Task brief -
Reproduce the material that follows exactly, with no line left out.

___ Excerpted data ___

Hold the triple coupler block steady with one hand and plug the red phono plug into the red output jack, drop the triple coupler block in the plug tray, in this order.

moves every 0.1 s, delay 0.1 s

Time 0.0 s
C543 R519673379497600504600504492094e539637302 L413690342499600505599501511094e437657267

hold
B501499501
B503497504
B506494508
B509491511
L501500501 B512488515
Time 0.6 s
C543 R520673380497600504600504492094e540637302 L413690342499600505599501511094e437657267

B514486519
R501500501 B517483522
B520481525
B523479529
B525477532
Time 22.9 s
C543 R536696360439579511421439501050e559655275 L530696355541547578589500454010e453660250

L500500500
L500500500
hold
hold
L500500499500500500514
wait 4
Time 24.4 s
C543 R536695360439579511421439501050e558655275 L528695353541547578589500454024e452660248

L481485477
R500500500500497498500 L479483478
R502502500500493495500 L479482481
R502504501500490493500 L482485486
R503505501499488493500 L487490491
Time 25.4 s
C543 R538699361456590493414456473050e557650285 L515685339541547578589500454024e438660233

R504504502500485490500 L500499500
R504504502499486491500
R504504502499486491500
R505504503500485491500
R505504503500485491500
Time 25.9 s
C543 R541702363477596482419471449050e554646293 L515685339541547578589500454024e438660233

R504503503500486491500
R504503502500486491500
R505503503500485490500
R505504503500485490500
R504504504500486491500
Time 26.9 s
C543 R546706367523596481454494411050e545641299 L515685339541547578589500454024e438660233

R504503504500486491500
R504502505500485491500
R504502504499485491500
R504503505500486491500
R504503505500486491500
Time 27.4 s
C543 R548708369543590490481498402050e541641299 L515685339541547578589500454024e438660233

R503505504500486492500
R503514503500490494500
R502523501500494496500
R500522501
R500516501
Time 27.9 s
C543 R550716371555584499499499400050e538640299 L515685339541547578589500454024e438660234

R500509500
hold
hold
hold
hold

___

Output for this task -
Hold the triple coupler block steady with one hand and plug the red phono plug into the red output jack, drop the triple coupler block in the plug tray, in this order.

moves every 0.1 s, delay 0.1 s

Time 0.0 s
C543 R519673379497600504600504492094e539637302 L413690342499600505599501511094e437657267

hold
B501499501
B503497504
B506494508
B509491511
L501500501 B512488515
Time 0.6 s
C543 R520673380497600504600504492094e540637302 L413690342499600505599501511094e437657267

B514486519
R501500501 B517483522
B520481525
B523479529
B525477532
Time 22.9 s
C543 R536696360439579511421439501050e559655275 L530696355541547578589500454010e453660250

L500500500
L500500500
hold
hold
L500500499500500500514
wait 4
Time 24.4 s
C543 R536695360439579511421439501050e558655275 L528695353541547578589500454024e452660248

L481485477
R500500500500497498500 L479483478
R502502500500493495500 L479482481
R502504501500490493500 L482485486
R503505501499488493500 L487490491
Time 25.4 s
C543 R538699361456590493414456473050e557650285 L515685339541547578589500454024e438660233

R504504502500485490500 L500499500
R504504502499486491500
R504504502499486491500
R505504503500485491500
R505504503500485491500
Time 25.9 s
C543 R541702363477596482419471449050e554646293 L515685339541547578589500454024e438660233

R504503503500486491500
R504503502500486491500
R505503503500485490500
R505504503500485490500
R504504504500486491500
Time 26.9 s
C543 R546706367523596481454494411050e545641299 L515685339541547578589500454024e438660233

R504503504500486491500
R504502505500485491500
R504502504499485491500
R504503505500486491500
R504503505500486491500
Time 27.4 s
C543 R548708369543590490481498402050e541641299 L515685339541547578589500454024e438660233

R503505504500486492500
R503514503500490494500
R502523501500494496500
R500522501
R500516501
Time 27.9 s
C543 R550716371555584499499499400050e538640299 L515685339541547578589500454024e438660234

R500509500
hold
hold
hold
hold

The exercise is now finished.